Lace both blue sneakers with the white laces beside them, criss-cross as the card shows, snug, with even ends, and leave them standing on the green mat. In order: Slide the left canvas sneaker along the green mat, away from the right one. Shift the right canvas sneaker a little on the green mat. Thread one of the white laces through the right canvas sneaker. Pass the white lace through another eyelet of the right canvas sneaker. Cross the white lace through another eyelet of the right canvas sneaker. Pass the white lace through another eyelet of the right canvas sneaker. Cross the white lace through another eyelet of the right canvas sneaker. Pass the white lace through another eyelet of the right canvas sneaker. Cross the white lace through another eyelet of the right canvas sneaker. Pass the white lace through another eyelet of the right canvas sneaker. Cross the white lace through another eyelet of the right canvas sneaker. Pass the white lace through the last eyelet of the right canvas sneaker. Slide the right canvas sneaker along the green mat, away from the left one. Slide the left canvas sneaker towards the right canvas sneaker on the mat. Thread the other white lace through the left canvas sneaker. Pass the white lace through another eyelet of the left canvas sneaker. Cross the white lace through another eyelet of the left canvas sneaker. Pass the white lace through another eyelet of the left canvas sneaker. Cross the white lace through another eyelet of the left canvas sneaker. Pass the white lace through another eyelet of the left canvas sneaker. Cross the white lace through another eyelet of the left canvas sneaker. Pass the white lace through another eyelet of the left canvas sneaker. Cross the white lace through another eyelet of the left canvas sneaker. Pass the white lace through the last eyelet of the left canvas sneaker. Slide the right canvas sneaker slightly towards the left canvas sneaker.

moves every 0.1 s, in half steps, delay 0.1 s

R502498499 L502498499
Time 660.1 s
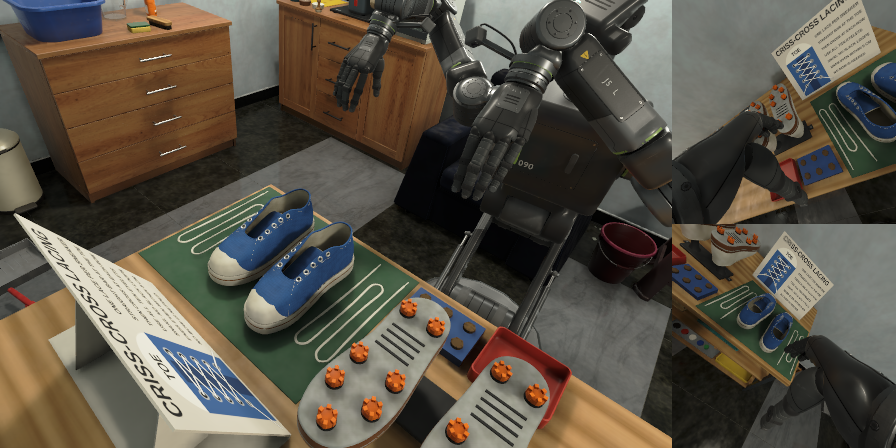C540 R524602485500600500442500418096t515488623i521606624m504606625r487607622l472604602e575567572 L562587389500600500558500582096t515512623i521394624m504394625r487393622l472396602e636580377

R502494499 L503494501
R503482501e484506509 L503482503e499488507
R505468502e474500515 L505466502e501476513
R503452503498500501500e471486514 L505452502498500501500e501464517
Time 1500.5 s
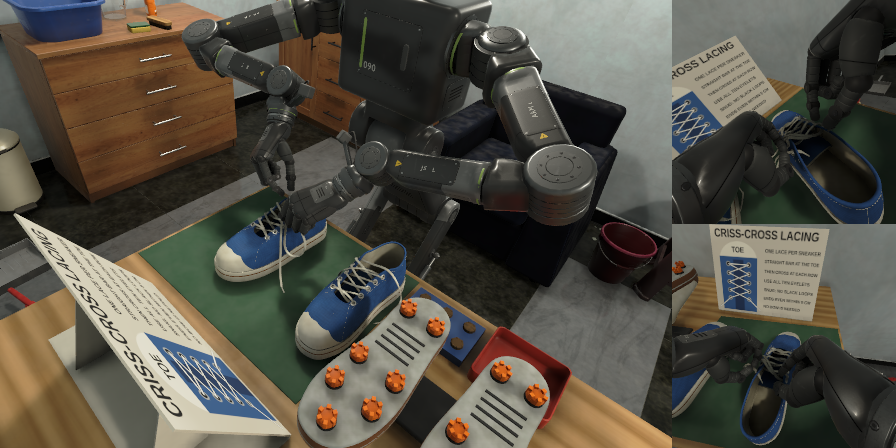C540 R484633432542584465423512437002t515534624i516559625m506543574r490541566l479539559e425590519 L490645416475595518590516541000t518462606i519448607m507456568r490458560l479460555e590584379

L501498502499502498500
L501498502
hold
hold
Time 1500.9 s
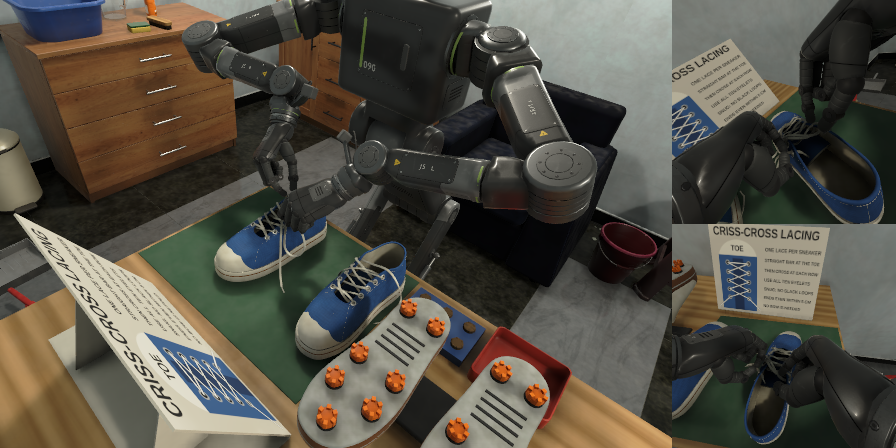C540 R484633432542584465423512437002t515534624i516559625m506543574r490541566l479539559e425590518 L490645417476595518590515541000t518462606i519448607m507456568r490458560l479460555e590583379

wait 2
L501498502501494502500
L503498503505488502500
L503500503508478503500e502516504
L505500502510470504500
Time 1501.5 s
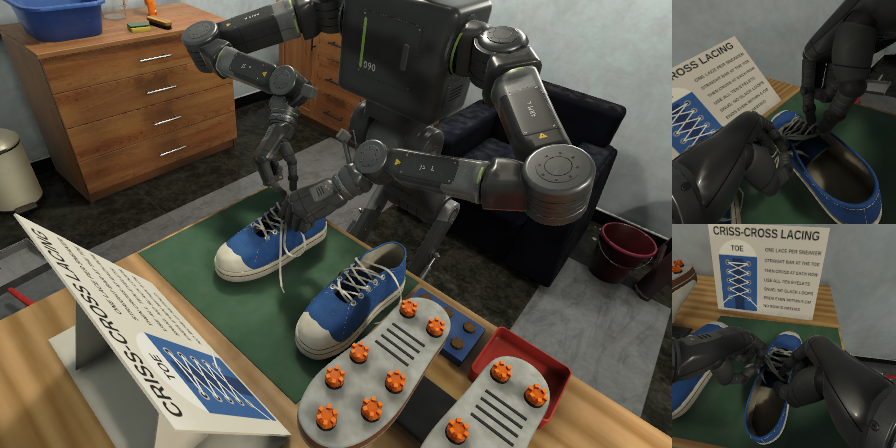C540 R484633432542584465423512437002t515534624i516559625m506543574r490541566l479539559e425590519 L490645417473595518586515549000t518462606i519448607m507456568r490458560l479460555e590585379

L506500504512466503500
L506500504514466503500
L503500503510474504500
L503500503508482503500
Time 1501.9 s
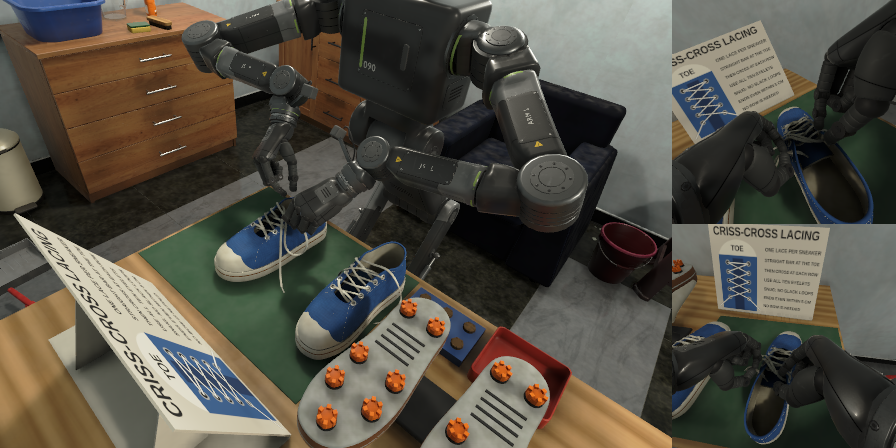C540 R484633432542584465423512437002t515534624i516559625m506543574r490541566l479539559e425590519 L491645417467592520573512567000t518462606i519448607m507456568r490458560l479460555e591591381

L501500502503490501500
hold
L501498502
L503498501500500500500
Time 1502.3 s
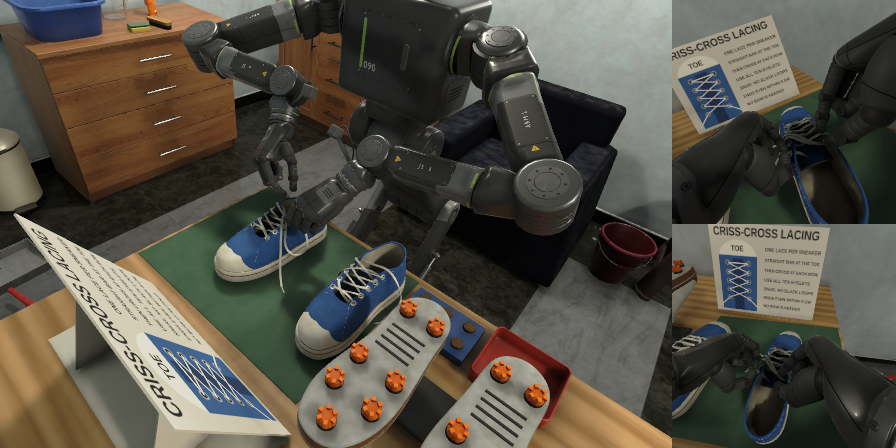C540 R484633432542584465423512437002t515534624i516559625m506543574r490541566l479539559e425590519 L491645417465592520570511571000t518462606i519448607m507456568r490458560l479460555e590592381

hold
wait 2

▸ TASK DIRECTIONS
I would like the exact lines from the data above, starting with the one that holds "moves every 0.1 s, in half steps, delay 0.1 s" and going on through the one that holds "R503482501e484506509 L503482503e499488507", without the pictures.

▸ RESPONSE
moves every 0.1 s, in half steps, delay 0.1 s

R502498499 L502498499
Time 660.1 s
C540 R524602485500600500442500418096t515488623i521606624m504606625r487607622l472604602e575567572 L562587389500600500558500582096t515512623i521394624m504394625r487393622l472396602e636580377

R502494499 L503494501
R503482501e484506509 L503482503e499488507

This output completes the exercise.